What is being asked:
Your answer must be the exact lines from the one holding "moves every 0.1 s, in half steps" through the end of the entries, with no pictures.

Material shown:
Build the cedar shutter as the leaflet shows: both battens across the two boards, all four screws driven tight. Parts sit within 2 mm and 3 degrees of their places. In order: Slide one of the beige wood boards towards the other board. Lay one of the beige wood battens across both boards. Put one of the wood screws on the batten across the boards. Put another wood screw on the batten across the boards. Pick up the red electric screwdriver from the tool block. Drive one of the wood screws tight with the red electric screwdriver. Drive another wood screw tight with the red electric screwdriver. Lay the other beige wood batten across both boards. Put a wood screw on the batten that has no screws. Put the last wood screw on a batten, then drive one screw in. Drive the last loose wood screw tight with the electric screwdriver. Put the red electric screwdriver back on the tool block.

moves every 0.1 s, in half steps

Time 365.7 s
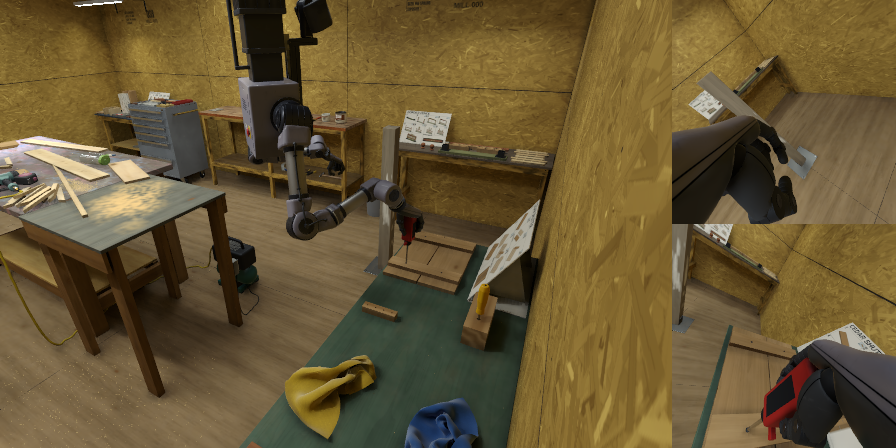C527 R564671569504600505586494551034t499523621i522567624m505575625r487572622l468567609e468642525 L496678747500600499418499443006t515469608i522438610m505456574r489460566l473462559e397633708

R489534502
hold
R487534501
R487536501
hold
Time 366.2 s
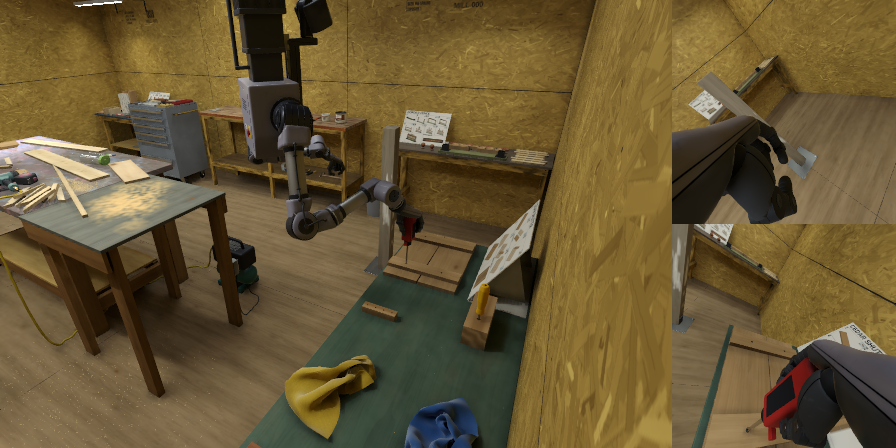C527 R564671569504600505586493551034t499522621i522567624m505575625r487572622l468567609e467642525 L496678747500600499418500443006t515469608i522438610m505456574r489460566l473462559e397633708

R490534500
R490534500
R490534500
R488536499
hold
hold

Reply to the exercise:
moves every 0.1 s, in half steps

Time 365.7 s
C527 R564671569504600505586494551034t499523621i522567624m505575625r487572622l468567609e468642525 L496678747500600499418499443006t515469608i522438610m505456574r489460566l473462559e397633708

R489534502
hold
R487534501
R487536501
hold
Time 366.2 s
C527 R564671569504600505586493551034t499522621i522567624m505575625r487572622l468567609e467642525 L496678747500600499418500443006t515469608i522438610m505456574r489460566l473462559e397633708

R490534500
R490534500
R490534500
R488536499
hold
hold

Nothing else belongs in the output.